Bane : l’anti-bane, les endroits que je ne veux pas visiter

Permettez-moi de faire quelque chose de toujours délicat : écrire ces paragraphes à la première personne. J’assume la responsabilité de chaque mot et de chaque phrase. Voici la première : il y a des voyages que je n’ai pas envie de faire. Il reste dit. Maintenant, je peux fermer ce Word et attendre d’être viré. Ou, mieux encore, je continuerai à écrire dans une fuite en avant furieuse, en défendant, dans un magazine de voyage, que tous ne sont pas souhaitables ou nécessaires. Il y a des gens qui ont parcouru le monde et celui-ci les a dépassés sans les toucher. Cela me frotte trop, c’est pourquoi j’ai décidé de me protéger et j’ai exclu de nombreuses destinations et lieux de ma liste. Ou mon anti-liste, car tout comme nous énumérons ce que nous aimons, nous devrions écrire ce qui ne nous intéresse pas du tout. Nous sommes les avions qu’on ne réserve pas, les desserts qu’on ne commande pas, les concerts auxquels on ne va pas, l’hôtel où nous n’avons pas dormi, la compagnie que nous n’avons pas choisie. Nous sommes nos non.

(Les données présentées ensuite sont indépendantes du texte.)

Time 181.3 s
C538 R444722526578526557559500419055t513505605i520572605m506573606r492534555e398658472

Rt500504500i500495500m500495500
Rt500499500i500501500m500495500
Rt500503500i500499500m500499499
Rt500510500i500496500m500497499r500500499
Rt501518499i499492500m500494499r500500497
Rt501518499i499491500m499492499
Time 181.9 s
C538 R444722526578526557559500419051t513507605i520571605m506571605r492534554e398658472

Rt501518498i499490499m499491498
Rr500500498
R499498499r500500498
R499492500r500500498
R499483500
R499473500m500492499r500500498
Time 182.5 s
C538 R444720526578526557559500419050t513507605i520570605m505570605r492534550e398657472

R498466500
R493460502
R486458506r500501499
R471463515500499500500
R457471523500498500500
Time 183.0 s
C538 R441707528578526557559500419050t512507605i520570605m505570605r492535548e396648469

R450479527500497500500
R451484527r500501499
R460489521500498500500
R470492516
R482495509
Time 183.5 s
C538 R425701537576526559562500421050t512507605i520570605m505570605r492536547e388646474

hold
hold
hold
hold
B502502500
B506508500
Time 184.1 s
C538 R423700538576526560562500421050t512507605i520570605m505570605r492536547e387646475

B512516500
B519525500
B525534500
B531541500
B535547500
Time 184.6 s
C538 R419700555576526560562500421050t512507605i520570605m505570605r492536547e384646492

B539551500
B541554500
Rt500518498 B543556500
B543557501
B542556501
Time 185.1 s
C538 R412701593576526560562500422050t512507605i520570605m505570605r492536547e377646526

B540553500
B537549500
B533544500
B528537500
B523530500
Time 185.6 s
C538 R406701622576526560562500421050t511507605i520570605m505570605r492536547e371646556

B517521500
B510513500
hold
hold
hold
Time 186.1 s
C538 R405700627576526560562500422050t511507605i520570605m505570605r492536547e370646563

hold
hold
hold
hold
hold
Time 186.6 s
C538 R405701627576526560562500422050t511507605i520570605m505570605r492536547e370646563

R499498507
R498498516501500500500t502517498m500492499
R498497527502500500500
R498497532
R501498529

Mon anti-liste a plus de places qu’il n’y paraît en raison de ma nature facile à satisfaire et moelleuse. Par exemple, Je n’ai pas envie de visiter Tristan da Cunha, l’île la plus isolée du monde. Ce micro-archipel appartenant au Royaume-Uni est littéralement au milieu de nulle part et loin de tout. J’ai un rapport complexe avec l’idée d’éloignement : conceptuellement cela m’attire et il y a des endroits éloignés que je trouve irrésistibles comme Valle Gran Rey, à La Gomera, dans lesquels je reviendrais sans hésiter. Les Açores sont magnifiques. Je meurs d’envie d’aller aux Lofoten ou aux Shetland, car j’ai un faible pour les îles où il y a des brioches à la cannelle et/ou de bons pulls en laine. Cependant, je ne trouve pas le très lointain attrayant : je l’apprécie davantage dans les documentaires de Filmin ou de Movistar, où j’ai découvert celui consacré à Tristán, comme ses très rares habitants appellent cette île. Aucun avion n’y arrive (premier motif d’inquiétude) et on ne peut y accéder que par un bateau qui part du Cap pour un voyage qui dure six jours ; D’ici la fin de l’année, seuls quatre autres seront publiés.

Une fois sur l’île, vous devez attendre le départ du prochain, il n’y a pas d’issue. Horreur. J’y pense et je dois ouvrir la fenêtre pour respirer et voir les gens et les bâtiments. Nous parlerons des navires. En bref : dans Tristán de Acuña, vous êtes isolé et cela me rappelle l’histoire de Borges Les deux rois et les deux labyrinthes, dans lequel un roi, pour se venger d’un autre qui l’a puni en s’enfermant dans un labyrinthe, Il l’a emmené dans le désert et l’a laissé là, au milieu de nulle part. Si quelqu’un veut se venger de moi, qu’il m’emmène sur cette île verte, sans pollution, mais sur laquelle je ne compte pas mettre les pieds. Vas-y et dis-le-moi.